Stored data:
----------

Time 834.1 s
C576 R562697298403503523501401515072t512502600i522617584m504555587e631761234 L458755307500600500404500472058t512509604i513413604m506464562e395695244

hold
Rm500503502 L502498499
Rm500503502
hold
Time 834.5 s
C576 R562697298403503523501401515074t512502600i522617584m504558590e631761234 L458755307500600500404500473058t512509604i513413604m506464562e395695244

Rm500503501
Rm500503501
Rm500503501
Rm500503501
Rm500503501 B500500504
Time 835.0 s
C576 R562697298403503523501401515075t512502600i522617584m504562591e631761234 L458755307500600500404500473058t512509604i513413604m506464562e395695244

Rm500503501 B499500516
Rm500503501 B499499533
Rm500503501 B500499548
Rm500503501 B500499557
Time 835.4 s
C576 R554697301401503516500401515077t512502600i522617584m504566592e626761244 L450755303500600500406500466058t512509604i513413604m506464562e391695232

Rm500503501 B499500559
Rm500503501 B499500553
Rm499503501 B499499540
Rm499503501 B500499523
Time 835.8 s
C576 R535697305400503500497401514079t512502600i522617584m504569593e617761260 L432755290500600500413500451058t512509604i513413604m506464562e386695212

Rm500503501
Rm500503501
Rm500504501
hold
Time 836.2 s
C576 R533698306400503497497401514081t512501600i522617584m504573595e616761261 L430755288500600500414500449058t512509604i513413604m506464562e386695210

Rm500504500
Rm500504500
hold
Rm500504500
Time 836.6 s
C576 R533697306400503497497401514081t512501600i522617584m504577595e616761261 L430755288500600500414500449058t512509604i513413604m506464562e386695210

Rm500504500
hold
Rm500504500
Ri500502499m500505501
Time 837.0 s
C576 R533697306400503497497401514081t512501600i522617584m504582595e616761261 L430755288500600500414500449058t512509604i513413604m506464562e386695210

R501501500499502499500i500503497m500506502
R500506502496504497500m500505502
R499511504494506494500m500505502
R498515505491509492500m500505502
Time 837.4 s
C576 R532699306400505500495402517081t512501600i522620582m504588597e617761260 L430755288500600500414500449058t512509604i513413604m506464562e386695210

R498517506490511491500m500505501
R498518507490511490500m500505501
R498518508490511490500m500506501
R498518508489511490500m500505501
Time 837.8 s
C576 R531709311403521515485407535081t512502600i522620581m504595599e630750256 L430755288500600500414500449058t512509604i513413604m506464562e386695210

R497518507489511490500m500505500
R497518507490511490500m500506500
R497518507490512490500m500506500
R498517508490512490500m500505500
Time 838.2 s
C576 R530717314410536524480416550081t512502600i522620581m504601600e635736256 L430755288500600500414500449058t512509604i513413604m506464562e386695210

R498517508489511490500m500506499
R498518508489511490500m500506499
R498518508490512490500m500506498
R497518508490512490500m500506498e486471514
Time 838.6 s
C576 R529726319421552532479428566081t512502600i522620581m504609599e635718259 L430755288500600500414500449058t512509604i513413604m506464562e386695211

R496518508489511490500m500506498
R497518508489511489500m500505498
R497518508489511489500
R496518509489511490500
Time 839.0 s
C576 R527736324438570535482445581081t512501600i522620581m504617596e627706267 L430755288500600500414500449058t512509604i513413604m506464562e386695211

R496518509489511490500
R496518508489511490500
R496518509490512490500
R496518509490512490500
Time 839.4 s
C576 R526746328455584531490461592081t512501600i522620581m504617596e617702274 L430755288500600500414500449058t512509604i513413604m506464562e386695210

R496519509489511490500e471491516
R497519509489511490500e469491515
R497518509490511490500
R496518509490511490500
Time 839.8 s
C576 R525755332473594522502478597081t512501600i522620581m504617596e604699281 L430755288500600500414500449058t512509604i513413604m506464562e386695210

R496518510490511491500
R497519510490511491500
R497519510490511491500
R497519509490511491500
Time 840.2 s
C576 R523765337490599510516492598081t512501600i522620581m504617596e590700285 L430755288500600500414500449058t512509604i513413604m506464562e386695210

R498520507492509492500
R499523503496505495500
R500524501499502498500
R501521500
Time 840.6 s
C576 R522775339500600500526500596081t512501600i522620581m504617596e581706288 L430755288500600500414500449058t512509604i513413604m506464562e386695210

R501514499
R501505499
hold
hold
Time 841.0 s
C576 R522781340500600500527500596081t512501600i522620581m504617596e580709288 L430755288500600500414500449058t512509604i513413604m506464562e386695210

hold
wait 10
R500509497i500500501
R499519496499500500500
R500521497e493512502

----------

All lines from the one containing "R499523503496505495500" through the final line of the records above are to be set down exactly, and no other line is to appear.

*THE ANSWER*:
R499523503496505495500
R500524501499502498500
R501521500
Time 840.6 s
C576 R522775339500600500526500596081t512501600i522620581m504617596e581706288 L430755288500600500414500449058t512509604i513413604m506464562e386695210

R501514499
R501505499
hold
hold
Time 841.0 s
C576 R522781340500600500527500596081t512501600i522620581m504617596e580709288 L430755288500600500414500449058t512509604i513413604m506464562e386695210

hold
wait 10
R500509497i500500501
R499519496499500500500
R500521497e493512502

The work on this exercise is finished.